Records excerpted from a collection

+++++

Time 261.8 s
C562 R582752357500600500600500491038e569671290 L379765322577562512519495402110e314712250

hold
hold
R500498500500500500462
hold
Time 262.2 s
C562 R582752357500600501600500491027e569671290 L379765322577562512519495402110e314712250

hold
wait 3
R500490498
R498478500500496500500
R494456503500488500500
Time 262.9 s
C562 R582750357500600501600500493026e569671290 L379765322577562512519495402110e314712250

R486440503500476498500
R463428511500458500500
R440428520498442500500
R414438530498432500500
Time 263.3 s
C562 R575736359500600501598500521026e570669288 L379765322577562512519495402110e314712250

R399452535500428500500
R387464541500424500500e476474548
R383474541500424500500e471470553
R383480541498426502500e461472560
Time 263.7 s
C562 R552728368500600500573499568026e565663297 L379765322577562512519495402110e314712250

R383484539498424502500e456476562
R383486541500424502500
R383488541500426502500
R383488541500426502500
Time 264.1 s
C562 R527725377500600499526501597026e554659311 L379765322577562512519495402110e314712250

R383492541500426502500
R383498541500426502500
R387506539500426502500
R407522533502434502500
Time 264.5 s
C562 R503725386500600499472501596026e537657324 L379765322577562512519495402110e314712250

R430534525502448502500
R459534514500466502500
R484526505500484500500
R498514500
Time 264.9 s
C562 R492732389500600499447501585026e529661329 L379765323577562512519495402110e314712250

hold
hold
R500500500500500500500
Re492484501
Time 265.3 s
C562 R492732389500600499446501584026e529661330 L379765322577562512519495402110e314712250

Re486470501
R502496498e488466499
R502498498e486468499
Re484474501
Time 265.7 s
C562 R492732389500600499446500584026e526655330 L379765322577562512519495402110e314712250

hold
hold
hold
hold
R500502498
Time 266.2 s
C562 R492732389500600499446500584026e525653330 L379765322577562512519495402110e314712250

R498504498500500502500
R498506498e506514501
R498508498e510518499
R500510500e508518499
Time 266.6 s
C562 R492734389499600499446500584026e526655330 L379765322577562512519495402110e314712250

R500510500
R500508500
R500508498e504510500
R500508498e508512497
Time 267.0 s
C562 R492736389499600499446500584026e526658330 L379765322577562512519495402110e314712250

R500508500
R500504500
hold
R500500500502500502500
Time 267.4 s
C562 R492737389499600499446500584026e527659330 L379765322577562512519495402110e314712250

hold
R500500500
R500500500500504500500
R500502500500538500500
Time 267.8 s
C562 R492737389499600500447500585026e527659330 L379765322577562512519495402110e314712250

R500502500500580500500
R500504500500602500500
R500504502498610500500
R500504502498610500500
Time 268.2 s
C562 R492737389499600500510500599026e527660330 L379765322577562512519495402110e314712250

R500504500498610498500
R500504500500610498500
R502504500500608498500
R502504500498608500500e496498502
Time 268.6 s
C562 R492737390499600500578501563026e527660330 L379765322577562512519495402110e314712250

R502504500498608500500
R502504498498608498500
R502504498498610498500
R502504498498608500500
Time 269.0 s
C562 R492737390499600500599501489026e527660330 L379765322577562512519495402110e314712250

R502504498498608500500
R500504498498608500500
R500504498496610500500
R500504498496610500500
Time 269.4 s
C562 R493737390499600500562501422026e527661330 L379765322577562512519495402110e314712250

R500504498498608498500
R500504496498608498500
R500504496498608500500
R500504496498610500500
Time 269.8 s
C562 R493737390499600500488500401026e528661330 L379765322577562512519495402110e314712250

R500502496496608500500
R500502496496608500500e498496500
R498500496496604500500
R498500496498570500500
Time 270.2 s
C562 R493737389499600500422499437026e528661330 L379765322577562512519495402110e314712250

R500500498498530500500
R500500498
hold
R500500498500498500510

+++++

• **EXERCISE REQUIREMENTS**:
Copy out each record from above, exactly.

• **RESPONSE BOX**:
Time 261.8 s
C562 R582752357500600500600500491038e569671290 L379765322577562512519495402110e314712250

hold
hold
R500498500500500500462
hold
Time 262.2 s
C562 R582752357500600501600500491027e569671290 L379765322577562512519495402110e314712250

hold
wait 3
R500490498
R498478500500496500500
R494456503500488500500
Time 262.9 s
C562 R582750357500600501600500493026e569671290 L379765322577562512519495402110e314712250

R486440503500476498500
R463428511500458500500
R440428520498442500500
R414438530498432500500
Time 263.3 s
C562 R575736359500600501598500521026e570669288 L379765322577562512519495402110e314712250

R399452535500428500500
R387464541500424500500e476474548
R383474541500424500500e471470553
R383480541498426502500e461472560
Time 263.7 s
C562 R552728368500600500573499568026e565663297 L379765322577562512519495402110e314712250

R383484539498424502500e456476562
R383486541500424502500
R383488541500426502500
R383488541500426502500
Time 264.1 s
C562 R527725377500600499526501597026e554659311 L379765322577562512519495402110e314712250

R383492541500426502500
R383498541500426502500
R387506539500426502500
R407522533502434502500
Time 264.5 s
C562 R503725386500600499472501596026e537657324 L379765322577562512519495402110e314712250

R430534525502448502500
R459534514500466502500
R484526505500484500500
R498514500
Time 264.9 s
C562 R492732389500600499447501585026e529661329 L379765323577562512519495402110e314712250

hold
hold
R500500500500500500500
Re492484501
Time 265.3 s
C562 R492732389500600499446501584026e529661330 L379765322577562512519495402110e314712250

Re486470501
R502496498e488466499
R502498498e486468499
Re484474501
Time 265.7 s
C562 R492732389500600499446500584026e526655330 L379765322577562512519495402110e314712250

hold
hold
hold
hold
R500502498
Time 266.2 s
C562 R492732389500600499446500584026e525653330 L379765322577562512519495402110e314712250

R498504498500500502500
R498506498e506514501
R498508498e510518499
R500510500e508518499
Time 266.6 s
C562 R492734389499600499446500584026e526655330 L379765322577562512519495402110e314712250

R500510500
R500508500
R500508498e504510500
R500508498e508512497
Time 267.0 s
C562 R492736389499600499446500584026e526658330 L379765322577562512519495402110e314712250

R500508500
R500504500
hold
R500500500502500502500
Time 267.4 s
C562 R492737389499600499446500584026e527659330 L379765322577562512519495402110e314712250

hold
R500500500
R500500500500504500500
R500502500500538500500
Time 267.8 s
C562 R492737389499600500447500585026e527659330 L379765322577562512519495402110e314712250

R500502500500580500500
R500504500500602500500
R500504502498610500500
R500504502498610500500
Time 268.2 s
C562 R492737389499600500510500599026e527660330 L379765322577562512519495402110e314712250

R500504500498610498500
R500504500500610498500
R502504500500608498500
R502504500498608500500e496498502
Time 268.6 s
C562 R492737390499600500578501563026e527660330 L379765322577562512519495402110e314712250

R502504500498608500500
R502504498498608498500
R502504498498610498500
R502504498498608500500
Time 269.0 s
C562 R492737390499600500599501489026e527660330 L379765322577562512519495402110e314712250

R502504498498608500500
R500504498498608500500
R500504498496610500500
R500504498496610500500
Time 269.4 s
C562 R493737390499600500562501422026e527661330 L379765322577562512519495402110e314712250

R500504498498608498500
R500504496498608498500
R500504496498608500500
R500504496498610500500
Time 269.8 s
C562 R493737390499600500488500401026e528661330 L379765322577562512519495402110e314712250

R500502496496608500500
R500502496496608500500e498496500
R498500496496604500500
R498500496498570500500
Time 270.2 s
C562 R493737389499600500422499437026e528661330 L379765322577562512519495402110e314712250

R500500498498530500500
R500500498
hold
R500500498500498500510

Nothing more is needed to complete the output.